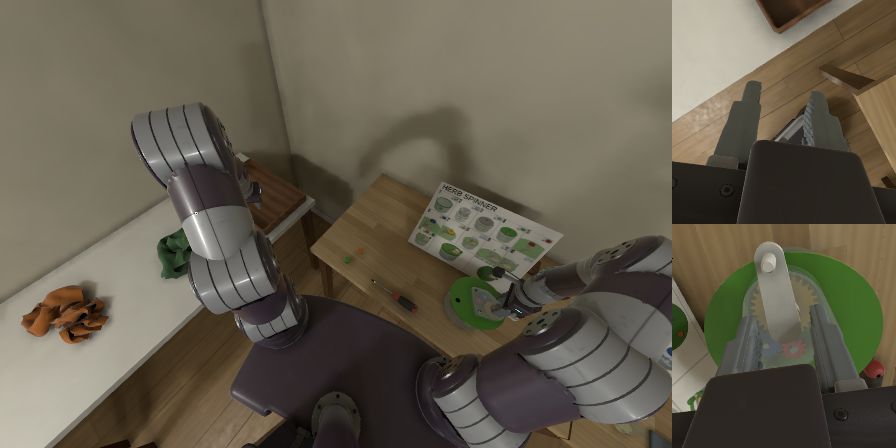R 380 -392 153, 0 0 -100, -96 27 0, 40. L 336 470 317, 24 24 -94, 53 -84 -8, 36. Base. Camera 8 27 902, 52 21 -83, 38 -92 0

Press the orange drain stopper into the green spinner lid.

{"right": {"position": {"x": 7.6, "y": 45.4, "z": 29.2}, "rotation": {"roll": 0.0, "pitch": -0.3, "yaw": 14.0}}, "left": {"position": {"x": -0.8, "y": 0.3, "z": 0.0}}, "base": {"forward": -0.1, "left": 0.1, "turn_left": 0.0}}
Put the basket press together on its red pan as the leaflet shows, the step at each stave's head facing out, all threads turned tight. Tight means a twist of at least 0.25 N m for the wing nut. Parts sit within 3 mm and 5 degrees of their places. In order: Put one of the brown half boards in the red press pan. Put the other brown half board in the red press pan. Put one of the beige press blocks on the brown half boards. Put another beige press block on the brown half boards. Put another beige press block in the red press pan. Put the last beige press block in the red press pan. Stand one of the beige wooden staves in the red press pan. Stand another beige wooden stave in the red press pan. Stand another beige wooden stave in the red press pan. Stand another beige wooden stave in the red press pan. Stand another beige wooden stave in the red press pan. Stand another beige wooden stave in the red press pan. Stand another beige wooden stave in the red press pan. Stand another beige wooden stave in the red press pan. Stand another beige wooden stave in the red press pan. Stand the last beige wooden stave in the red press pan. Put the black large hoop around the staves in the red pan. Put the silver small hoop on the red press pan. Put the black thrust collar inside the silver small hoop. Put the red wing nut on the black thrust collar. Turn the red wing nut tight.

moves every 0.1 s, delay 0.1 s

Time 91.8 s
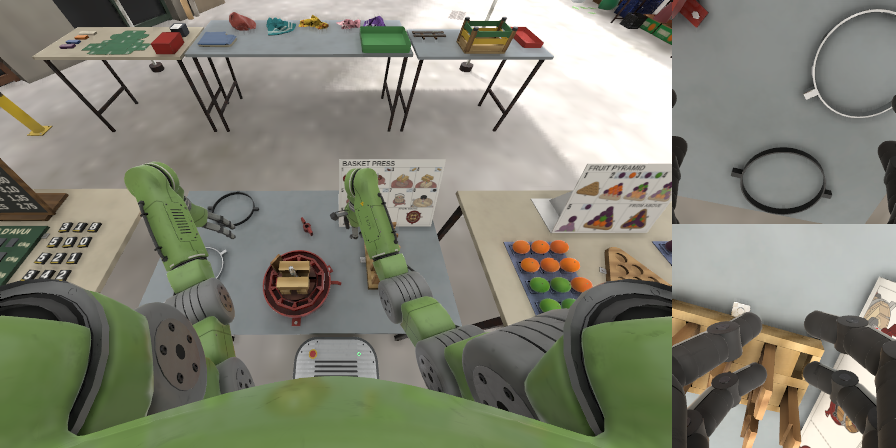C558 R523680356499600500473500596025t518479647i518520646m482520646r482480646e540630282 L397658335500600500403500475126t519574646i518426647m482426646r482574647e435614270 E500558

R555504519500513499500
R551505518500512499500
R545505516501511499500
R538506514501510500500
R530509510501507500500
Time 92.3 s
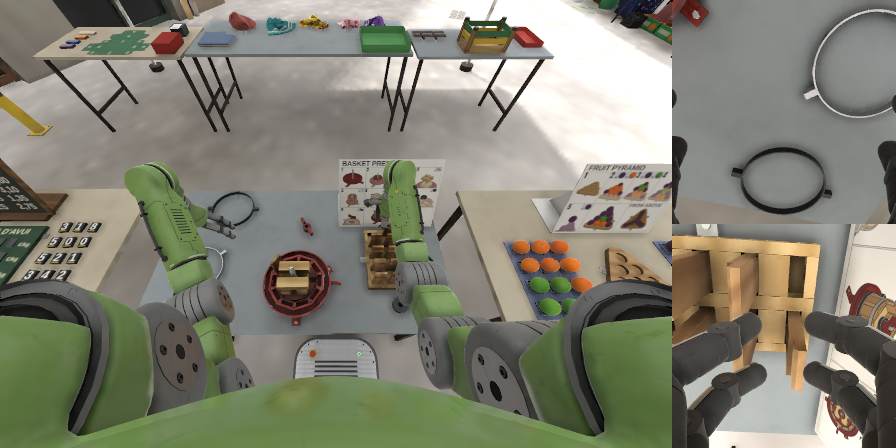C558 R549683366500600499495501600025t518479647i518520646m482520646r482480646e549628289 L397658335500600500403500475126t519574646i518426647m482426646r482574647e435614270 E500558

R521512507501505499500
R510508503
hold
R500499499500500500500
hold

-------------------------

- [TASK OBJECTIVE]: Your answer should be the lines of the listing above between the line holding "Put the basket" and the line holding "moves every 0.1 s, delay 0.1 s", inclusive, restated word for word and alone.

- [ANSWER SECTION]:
Put the basket press together on its red pan as the leaflet shows, the step at each stave's head facing out, all threads turned tight. Tight means a twist of at least 0.25 N m for the wing nut. Parts sit within 3 mm and 5 degrees of their places. In order: Put one of the brown half boards in the red press pan. Put the other brown half board in the red press pan. Put one of the beige press blocks on the brown half boards. Put another beige press block on the brown half boards. Put another beige press block in the red press pan. Put the last beige press block in the red press pan. Stand one of the beige wooden staves in the red press pan. Stand another beige wooden stave in the red press pan. Stand another beige wooden stave in the red press pan. Stand another beige wooden stave in the red press pan. Stand another beige wooden stave in the red press pan. Stand another beige wooden stave in the red press pan. Stand another beige wooden stave in the red press pan. Stand another beige wooden stave in the red press pan. Stand another beige wooden stave in the red press pan. Stand the last beige wooden stave in the red press pan. Put the black large hoop around the staves in the red pan. Put the silver small hoop on the red press pan. Put the black thrust collar inside the silver small hoop. Put the red wing nut on the black thrust collar. Turn the red wing nut tight.

moves every 0.1 s, delay 0.1 s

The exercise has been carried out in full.